The OLED devices based on red and green phosphorescent iridium complexes are recently successfully commercialized, while those blue ones still suffer the relatively low current efficiency and the dissatisfactory CIE coordinates. Therefore, here we will focus on the blue OLED devices in the following optical analysis and optimization.

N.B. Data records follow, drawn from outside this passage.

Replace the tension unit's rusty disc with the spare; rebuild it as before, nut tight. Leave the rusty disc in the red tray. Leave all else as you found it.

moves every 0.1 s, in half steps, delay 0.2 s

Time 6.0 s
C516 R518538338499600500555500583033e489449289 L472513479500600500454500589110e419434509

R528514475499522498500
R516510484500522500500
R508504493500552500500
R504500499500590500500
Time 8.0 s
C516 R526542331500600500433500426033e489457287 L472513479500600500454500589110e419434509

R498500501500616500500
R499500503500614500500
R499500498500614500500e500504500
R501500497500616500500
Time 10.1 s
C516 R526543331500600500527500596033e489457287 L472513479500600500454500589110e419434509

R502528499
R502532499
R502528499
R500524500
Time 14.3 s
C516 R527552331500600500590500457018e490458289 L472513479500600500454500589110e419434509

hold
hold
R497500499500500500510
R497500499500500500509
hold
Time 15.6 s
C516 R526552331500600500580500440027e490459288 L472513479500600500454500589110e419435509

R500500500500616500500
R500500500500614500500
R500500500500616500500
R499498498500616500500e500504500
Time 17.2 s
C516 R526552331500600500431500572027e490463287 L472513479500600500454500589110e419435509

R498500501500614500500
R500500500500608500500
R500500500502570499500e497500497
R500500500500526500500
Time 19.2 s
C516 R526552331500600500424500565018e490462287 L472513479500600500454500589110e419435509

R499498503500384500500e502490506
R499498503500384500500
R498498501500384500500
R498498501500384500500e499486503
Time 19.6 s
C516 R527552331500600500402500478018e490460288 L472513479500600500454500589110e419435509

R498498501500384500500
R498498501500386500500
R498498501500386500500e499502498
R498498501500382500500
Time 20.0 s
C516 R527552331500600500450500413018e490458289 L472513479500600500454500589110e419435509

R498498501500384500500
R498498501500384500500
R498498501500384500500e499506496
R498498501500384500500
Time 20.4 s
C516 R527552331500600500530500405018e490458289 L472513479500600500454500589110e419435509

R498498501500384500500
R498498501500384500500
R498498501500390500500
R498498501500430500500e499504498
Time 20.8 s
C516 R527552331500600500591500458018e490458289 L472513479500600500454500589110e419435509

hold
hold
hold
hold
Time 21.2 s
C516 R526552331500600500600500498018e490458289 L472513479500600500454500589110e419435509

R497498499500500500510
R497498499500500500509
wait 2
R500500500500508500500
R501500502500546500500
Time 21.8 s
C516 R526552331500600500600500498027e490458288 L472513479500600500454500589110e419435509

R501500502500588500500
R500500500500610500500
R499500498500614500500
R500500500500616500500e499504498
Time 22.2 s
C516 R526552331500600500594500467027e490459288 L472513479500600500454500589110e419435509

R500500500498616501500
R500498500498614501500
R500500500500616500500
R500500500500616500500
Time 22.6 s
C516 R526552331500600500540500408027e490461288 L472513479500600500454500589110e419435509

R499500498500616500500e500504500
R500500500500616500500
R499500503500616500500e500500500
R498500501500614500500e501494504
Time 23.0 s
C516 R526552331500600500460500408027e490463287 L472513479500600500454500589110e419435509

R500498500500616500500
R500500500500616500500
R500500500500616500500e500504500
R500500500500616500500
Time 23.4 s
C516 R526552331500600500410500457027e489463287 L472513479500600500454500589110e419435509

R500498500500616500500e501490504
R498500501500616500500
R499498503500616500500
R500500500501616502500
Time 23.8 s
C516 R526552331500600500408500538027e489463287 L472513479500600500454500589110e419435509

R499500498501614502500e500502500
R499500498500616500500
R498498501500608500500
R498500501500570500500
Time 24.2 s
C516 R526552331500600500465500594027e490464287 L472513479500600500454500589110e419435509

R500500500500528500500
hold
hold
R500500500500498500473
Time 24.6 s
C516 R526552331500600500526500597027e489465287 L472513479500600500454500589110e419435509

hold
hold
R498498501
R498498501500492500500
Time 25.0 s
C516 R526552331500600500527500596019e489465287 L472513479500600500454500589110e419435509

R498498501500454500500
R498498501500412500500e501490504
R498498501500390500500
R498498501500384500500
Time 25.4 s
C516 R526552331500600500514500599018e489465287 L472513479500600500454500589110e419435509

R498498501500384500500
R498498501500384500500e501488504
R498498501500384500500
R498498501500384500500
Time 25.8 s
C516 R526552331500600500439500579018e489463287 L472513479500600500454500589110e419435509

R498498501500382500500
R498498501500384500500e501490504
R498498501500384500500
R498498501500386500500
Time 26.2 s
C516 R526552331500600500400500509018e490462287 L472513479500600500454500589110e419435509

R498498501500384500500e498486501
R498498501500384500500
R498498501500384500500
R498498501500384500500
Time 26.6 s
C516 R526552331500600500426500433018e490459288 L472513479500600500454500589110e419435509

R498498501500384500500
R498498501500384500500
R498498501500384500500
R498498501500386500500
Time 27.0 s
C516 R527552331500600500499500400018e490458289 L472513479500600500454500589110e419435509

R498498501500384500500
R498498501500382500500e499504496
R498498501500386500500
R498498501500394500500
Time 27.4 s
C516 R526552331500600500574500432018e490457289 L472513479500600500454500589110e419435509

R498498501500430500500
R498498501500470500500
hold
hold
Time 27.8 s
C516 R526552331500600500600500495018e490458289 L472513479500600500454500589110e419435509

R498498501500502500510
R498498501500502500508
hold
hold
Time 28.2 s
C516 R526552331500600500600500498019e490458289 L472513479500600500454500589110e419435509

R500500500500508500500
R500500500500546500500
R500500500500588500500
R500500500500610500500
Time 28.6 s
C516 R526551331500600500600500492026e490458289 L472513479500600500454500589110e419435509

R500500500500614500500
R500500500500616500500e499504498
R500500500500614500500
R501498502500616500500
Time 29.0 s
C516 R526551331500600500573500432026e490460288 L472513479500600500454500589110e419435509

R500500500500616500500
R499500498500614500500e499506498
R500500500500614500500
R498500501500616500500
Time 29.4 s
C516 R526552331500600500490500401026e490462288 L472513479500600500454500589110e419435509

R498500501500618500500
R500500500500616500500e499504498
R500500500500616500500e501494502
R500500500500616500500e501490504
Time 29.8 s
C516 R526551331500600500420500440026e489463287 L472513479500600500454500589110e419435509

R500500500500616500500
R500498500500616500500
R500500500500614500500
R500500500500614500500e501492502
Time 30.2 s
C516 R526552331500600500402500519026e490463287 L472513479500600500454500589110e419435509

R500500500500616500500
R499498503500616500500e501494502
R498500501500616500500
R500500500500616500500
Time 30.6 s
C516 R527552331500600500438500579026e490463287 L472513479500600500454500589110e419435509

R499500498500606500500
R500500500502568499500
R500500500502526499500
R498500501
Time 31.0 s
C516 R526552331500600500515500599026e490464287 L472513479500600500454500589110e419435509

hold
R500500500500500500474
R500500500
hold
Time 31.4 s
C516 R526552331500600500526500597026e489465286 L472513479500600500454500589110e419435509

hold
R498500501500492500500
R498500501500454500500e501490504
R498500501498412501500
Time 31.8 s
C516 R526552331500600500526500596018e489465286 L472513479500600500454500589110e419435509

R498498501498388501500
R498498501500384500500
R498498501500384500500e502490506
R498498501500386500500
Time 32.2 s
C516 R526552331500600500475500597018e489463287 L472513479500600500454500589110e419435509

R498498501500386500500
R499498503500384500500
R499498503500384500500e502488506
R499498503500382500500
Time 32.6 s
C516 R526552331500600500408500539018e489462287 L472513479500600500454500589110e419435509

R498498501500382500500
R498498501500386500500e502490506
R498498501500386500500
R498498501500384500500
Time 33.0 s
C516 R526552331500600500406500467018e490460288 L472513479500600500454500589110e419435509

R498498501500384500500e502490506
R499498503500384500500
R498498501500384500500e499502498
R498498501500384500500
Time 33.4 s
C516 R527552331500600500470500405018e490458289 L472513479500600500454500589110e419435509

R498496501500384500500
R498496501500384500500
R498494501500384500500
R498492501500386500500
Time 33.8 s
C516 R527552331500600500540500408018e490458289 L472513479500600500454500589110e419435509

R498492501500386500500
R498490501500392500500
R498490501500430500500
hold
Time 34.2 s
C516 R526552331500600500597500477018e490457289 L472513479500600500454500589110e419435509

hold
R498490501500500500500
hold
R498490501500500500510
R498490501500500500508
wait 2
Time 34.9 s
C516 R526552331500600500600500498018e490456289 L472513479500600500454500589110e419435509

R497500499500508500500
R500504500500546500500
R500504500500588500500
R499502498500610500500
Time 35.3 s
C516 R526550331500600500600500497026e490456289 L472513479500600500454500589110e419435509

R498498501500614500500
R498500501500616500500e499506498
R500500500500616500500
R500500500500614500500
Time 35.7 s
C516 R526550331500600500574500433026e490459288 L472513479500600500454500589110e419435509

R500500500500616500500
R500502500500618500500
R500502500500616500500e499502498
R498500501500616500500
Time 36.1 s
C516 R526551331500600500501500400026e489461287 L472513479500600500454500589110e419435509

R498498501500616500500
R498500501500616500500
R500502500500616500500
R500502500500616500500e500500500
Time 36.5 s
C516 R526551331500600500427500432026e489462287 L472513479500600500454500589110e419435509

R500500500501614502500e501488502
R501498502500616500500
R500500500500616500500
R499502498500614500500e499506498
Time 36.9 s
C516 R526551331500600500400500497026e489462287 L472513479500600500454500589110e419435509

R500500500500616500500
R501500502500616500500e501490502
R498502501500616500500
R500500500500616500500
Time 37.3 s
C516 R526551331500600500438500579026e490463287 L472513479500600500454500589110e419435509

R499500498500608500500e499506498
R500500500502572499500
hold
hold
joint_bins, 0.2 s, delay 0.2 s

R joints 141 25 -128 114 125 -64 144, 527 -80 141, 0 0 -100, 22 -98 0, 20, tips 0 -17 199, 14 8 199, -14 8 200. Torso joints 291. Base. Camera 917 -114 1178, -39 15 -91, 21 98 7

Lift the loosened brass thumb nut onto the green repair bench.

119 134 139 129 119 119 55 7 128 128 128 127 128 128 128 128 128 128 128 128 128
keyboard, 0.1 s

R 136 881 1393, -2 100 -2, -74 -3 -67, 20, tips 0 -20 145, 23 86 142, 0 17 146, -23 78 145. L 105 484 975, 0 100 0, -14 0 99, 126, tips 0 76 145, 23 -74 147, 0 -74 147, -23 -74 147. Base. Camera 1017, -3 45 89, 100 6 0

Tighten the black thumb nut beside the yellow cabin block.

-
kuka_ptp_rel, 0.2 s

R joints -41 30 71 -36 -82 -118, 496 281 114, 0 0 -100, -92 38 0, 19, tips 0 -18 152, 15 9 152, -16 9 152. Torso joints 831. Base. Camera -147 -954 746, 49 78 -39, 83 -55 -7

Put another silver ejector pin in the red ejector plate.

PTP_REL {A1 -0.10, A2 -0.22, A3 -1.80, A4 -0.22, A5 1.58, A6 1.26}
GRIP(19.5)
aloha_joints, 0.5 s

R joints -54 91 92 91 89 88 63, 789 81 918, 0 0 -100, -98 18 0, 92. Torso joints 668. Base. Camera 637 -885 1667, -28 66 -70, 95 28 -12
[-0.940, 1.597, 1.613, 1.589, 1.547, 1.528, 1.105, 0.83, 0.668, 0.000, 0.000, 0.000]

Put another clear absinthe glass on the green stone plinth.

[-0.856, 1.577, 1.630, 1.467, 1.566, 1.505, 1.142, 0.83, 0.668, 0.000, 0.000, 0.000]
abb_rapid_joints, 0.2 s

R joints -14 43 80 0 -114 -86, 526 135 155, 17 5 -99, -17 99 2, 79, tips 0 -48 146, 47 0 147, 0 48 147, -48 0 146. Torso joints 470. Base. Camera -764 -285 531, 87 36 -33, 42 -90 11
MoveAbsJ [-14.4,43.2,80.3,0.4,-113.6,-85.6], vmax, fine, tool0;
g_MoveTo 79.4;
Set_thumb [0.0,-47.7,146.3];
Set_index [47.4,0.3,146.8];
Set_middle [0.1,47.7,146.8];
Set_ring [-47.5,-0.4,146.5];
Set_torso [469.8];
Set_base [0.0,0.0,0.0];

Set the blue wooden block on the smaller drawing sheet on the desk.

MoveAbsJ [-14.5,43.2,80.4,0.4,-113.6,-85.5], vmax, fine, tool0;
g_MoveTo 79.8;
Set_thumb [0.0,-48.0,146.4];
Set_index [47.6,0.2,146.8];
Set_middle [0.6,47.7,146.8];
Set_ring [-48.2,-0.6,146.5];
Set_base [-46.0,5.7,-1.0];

A typical top-emitting blue OLED device and corresponding intrinsic emitter spectrum of the emitting material are shown in Fig. 3. The OLED structure can be described as: Capping layer (CPL, 85 nm) /Cathode (13 nm)/ Electron transport layer (ETL, 30 nm)/ Hole block layer (HBL, 5 nm)/ Emitting layer (EML, 20 nm)/ Hole injection layer (Functional layer for blue emitting layer, FLB (5 nm) /Hole transport layer (HTL, 125 nm) /Hole injection layer (HIL, 10 nm) / Anode (Indium Tin Oxide, ITO, 15 nm) /Ag (140 nm). The EML layer is the emitting (dipole) layer, and the radiative dipoles are all assumed to be located at 2 nm away from the FLB layer interface, namely g(z) = δ(0.9) in Eq. (6). The current Iinj applied to the OLED device is 10 mA/cm2, while parameters γ and ηS/T in Eq. (6) are assumed to be 1 and 0.25 respectively. The intrinsic quantum radiation efficiency q of the emitting material is 0.75, and the dipoles are random orientated, namely Θ = 1/3. The peak wavelength of the intrinsic emitter spectrum is at 460 nm with half peak width corresponding to 40 nm. It should be noted that the optical simulations are all performed by the custom-made MATLAB codes. And it is also worth to pointing out that for this top-emitting blue OLED device, the CIE 1931 y coordinate denoted by X2 usually attract more attentions than the others, and the desired value is assumed to be X2,0 = 0.055, with the acceptable domain Δ2 = [0.053, 0.057]. Hence based on the demand of this top-emitting blue OLED, the requirement is to achieve the highest possible current efficiency ηCE and keep the CIE 1931 y coordinate (X2) at the desired value meantime.

 figure: Fig. 3.

Fig. 3. (a). Structures of a top-emitting blue OLED. The distribution of the dipoles is assumed to be g(z) = δ(0.9), which means that all dipoles are located in the EML layer with 2 nm away from the FLB layer interface; (b) Intrinsic luminescence spectrum of the emitting material with a peak wavelength 460 nm and 40 nm half peak width.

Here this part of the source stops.